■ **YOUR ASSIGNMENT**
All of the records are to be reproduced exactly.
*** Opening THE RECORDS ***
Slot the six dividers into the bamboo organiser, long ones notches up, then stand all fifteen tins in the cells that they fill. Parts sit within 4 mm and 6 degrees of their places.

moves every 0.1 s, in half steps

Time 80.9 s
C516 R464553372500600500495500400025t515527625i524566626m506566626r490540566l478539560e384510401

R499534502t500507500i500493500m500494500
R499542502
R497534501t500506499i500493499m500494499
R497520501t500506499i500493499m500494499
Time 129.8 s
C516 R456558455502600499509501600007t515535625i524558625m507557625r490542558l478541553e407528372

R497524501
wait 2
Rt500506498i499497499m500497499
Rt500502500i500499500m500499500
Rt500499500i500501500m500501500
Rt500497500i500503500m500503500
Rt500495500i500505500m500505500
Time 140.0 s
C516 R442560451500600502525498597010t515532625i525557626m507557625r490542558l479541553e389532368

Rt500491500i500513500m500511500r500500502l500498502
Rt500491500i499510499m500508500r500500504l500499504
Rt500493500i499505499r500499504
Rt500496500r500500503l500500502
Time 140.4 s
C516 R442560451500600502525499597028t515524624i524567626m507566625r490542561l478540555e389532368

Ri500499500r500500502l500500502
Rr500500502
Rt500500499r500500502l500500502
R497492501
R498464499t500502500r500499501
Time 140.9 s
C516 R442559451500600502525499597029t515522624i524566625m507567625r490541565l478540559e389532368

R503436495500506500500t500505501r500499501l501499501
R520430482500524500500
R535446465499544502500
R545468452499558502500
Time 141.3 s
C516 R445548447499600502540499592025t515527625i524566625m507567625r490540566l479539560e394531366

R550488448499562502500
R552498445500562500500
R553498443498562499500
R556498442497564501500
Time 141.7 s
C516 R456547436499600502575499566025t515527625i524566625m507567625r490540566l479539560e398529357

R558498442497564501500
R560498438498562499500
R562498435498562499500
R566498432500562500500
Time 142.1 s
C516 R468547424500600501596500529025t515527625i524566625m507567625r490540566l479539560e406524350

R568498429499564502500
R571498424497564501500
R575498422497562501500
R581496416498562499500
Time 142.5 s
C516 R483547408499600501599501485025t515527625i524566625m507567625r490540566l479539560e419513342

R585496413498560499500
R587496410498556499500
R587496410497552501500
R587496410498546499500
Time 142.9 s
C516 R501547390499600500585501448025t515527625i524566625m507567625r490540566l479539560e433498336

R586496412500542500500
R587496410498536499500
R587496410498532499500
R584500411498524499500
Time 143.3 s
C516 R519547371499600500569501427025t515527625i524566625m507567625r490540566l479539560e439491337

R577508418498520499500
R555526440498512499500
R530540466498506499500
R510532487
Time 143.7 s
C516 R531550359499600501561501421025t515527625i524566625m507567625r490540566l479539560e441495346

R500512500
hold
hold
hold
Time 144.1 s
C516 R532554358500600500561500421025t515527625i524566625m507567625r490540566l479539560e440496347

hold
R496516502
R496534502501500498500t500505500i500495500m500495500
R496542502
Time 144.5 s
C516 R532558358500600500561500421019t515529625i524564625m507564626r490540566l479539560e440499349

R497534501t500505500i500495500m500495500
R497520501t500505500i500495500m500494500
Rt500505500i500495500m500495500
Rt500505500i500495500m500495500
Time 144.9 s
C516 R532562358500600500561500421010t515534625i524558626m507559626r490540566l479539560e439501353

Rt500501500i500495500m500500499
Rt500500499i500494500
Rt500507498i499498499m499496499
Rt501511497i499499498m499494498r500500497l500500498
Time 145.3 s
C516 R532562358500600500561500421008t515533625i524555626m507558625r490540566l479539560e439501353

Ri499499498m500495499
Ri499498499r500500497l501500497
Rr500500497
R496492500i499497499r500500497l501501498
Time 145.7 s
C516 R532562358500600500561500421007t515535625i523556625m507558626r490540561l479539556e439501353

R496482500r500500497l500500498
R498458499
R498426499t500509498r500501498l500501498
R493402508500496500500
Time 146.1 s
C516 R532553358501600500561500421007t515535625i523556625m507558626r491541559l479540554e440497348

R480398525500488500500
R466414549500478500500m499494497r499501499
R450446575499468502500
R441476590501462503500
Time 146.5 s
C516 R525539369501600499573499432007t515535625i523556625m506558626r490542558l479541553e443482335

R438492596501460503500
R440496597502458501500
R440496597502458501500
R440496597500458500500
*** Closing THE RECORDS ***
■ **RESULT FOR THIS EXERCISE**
Slot the six dividers into the bamboo organiser, long ones notches up, then stand all fifteen tins in the cells that they fill. Parts sit within 4 mm and 6 degrees of their places.

moves every 0.1 s, in half steps

Time 80.9 s
C516 R464553372500600500495500400025t515527625i524566626m506566626r490540566l478539560e384510401

R499534502t500507500i500493500m500494500
R499542502
R497534501t500506499i500493499m500494499
R497520501t500506499i500493499m500494499
Time 129.8 s
C516 R456558455502600499509501600007t515535625i524558625m507557625r490542558l478541553e407528372

R497524501
wait 2
Rt500506498i499497499m500497499
Rt500502500i500499500m500499500
Rt500499500i500501500m500501500
Rt500497500i500503500m500503500
Rt500495500i500505500m500505500
Time 140.0 s
C516 R442560451500600502525498597010t515532625i525557626m507557625r490542558l479541553e389532368

Rt500491500i500513500m500511500r500500502l500498502
Rt500491500i499510499m500508500r500500504l500499504
Rt500493500i499505499r500499504
Rt500496500r500500503l500500502
Time 140.4 s
C516 R442560451500600502525499597028t515524624i524567626m507566625r490542561l478540555e389532368

Ri500499500r500500502l500500502
Rr500500502
Rt500500499r500500502l500500502
R497492501
R498464499t500502500r500499501
Time 140.9 s
C516 R442559451500600502525499597029t515522624i524566625m507567625r490541565l478540559e389532368

R503436495500506500500t500505501r500499501l501499501
R520430482500524500500
R535446465499544502500
R545468452499558502500
Time 141.3 s
C516 R445548447499600502540499592025t515527625i524566625m507567625r490540566l479539560e394531366

R550488448499562502500
R552498445500562500500
R553498443498562499500
R556498442497564501500
Time 141.7 s
C516 R456547436499600502575499566025t515527625i524566625m507567625r490540566l479539560e398529357

R558498442497564501500
R560498438498562499500
R562498435498562499500
R566498432500562500500
Time 142.1 s
C516 R468547424500600501596500529025t515527625i524566625m507567625r490540566l479539560e406524350

R568498429499564502500
R571498424497564501500
R575498422497562501500
R581496416498562499500
Time 142.5 s
C516 R483547408499600501599501485025t515527625i524566625m507567625r490540566l479539560e419513342

R585496413498560499500
R587496410498556499500
R587496410497552501500
R587496410498546499500
Time 142.9 s
C516 R501547390499600500585501448025t515527625i524566625m507567625r490540566l479539560e433498336

R586496412500542500500
R587496410498536499500
R587496410498532499500
R584500411498524499500
Time 143.3 s
C516 R519547371499600500569501427025t515527625i524566625m507567625r490540566l479539560e439491337

R577508418498520499500
R555526440498512499500
R530540466498506499500
R510532487
Time 143.7 s
C516 R531550359499600501561501421025t515527625i524566625m507567625r490540566l479539560e441495346

R500512500
hold
hold
hold
Time 144.1 s
C516 R532554358500600500561500421025t515527625i524566625m507567625r490540566l479539560e440496347

hold
R496516502
R496534502501500498500t500505500i500495500m500495500
R496542502
Time 144.5 s
C516 R532558358500600500561500421019t515529625i524564625m507564626r490540566l479539560e440499349

R497534501t500505500i500495500m500495500
R497520501t500505500i500495500m500494500
Rt500505500i500495500m500495500
Rt500505500i500495500m500495500
Time 144.9 s
C516 R532562358500600500561500421010t515534625i524558626m507559626r490540566l479539560e439501353

Rt500501500i500495500m500500499
Rt500500499i500494500
Rt500507498i499498499m499496499
Rt501511497i499499498m499494498r500500497l500500498
Time 145.3 s
C516 R532562358500600500561500421008t515533625i524555626m507558625r490540566l479539560e439501353

Ri499499498m500495499
Ri499498499r500500497l501500497
Rr500500497
R496492500i499497499r500500497l501501498
Time 145.7 s
C516 R532562358500600500561500421007t515535625i523556625m507558626r490540561l479539556e439501353

R496482500r500500497l500500498
R498458499
R498426499t500509498r500501498l500501498
R493402508500496500500
Time 146.1 s
C516 R532553358501600500561500421007t515535625i523556625m507558626r491541559l479540554e440497348

R480398525500488500500
R466414549500478500500m499494497r499501499
R450446575499468502500
R441476590501462503500
Time 146.5 s
C516 R525539369501600499573499432007t515535625i523556625m506558626r490542558l479541553e443482335

R438492596501460503500
R440496597502458501500
R440496597502458501500
R440496597500458500500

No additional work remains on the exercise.